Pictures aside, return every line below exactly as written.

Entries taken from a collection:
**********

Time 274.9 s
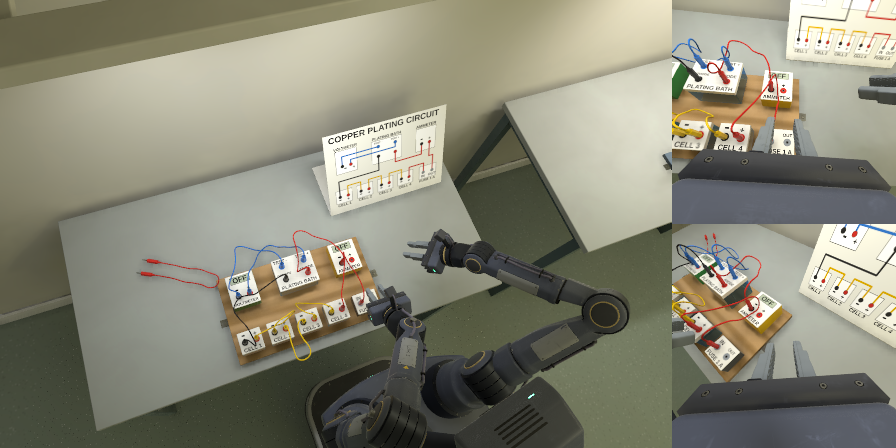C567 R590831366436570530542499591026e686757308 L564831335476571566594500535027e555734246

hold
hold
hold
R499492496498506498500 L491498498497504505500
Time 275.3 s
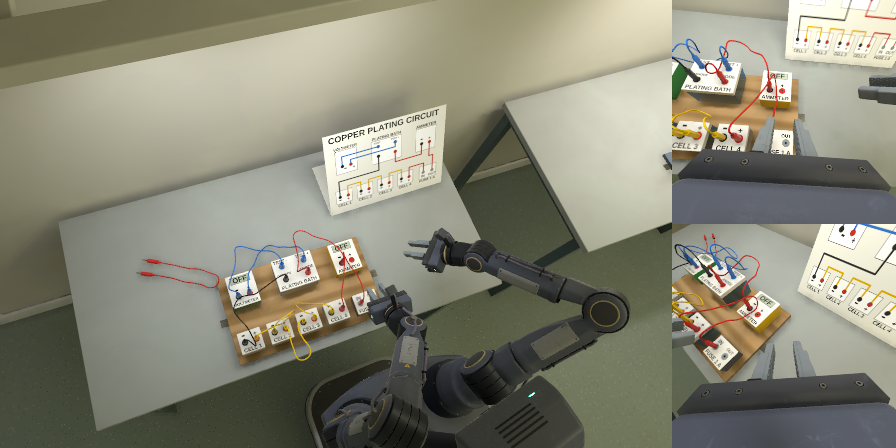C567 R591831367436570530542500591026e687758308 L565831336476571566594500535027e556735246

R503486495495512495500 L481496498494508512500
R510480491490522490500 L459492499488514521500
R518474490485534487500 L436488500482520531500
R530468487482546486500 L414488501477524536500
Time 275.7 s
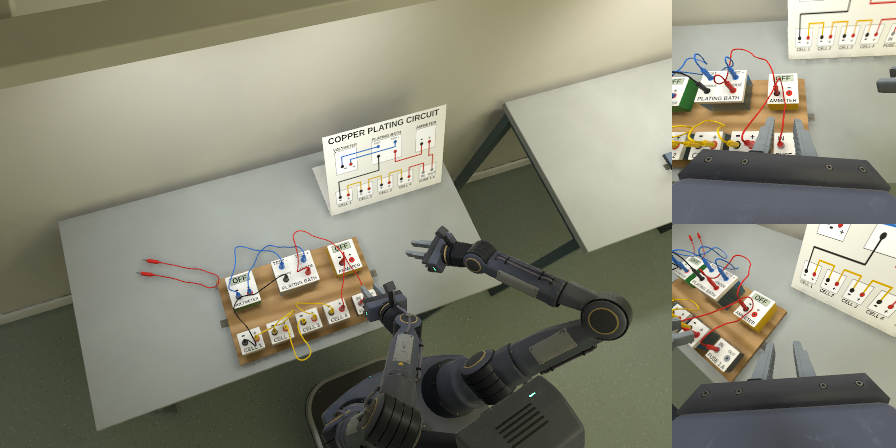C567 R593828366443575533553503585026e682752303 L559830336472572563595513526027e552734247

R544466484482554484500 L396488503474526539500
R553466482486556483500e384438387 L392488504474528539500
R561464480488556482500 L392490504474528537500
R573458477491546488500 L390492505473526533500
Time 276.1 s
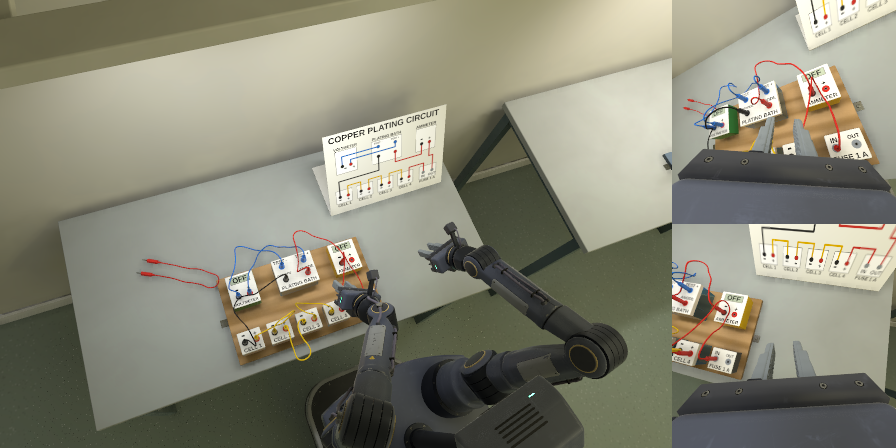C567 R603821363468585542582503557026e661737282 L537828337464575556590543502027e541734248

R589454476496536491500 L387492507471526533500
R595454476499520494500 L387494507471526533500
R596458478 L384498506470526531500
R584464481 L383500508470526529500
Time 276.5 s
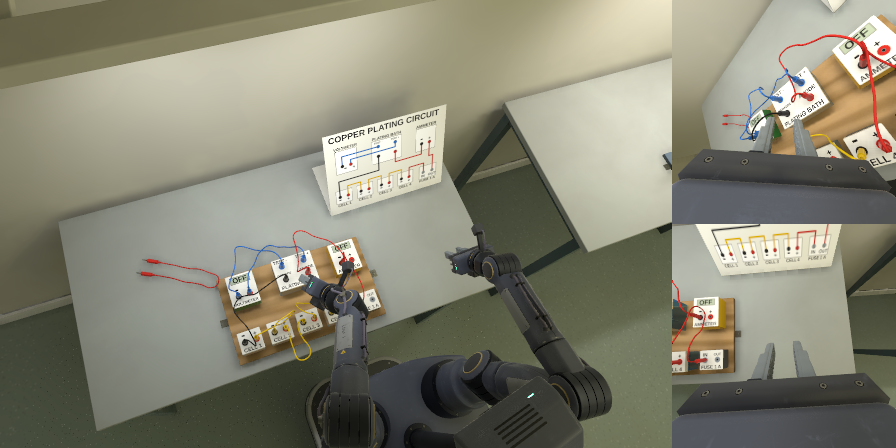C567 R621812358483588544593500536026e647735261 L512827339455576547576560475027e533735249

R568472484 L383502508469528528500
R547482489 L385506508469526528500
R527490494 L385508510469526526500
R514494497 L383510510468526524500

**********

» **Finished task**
Time 274.9 s
C567 R590831366436570530542499591026e686757308 L564831335476571566594500535027e555734246

hold
hold
hold
R499492496498506498500 L491498498497504505500
Time 275.3 s
C567 R591831367436570530542500591026e687758308 L565831336476571566594500535027e556735246

R503486495495512495500 L481496498494508512500
R510480491490522490500 L459492499488514521500
R518474490485534487500 L436488500482520531500
R530468487482546486500 L414488501477524536500
Time 275.7 s
C567 R593828366443575533553503585026e682752303 L559830336472572563595513526027e552734247

R544466484482554484500 L396488503474526539500
R553466482486556483500e384438387 L392488504474528539500
R561464480488556482500 L392490504474528537500
R573458477491546488500 L390492505473526533500
Time 276.1 s
C567 R603821363468585542582503557026e661737282 L537828337464575556590543502027e541734248

R589454476496536491500 L387492507471526533500
R595454476499520494500 L387494507471526533500
R596458478 L384498506470526531500
R584464481 L383500508470526529500
Time 276.5 s
C567 R621812358483588544593500536026e647735261 L512827339455576547576560475027e533735249

R568472484 L383502508469528528500
R547482489 L385506508469526528500
R527490494 L385508510469526526500
R514494497 L383510510468526524500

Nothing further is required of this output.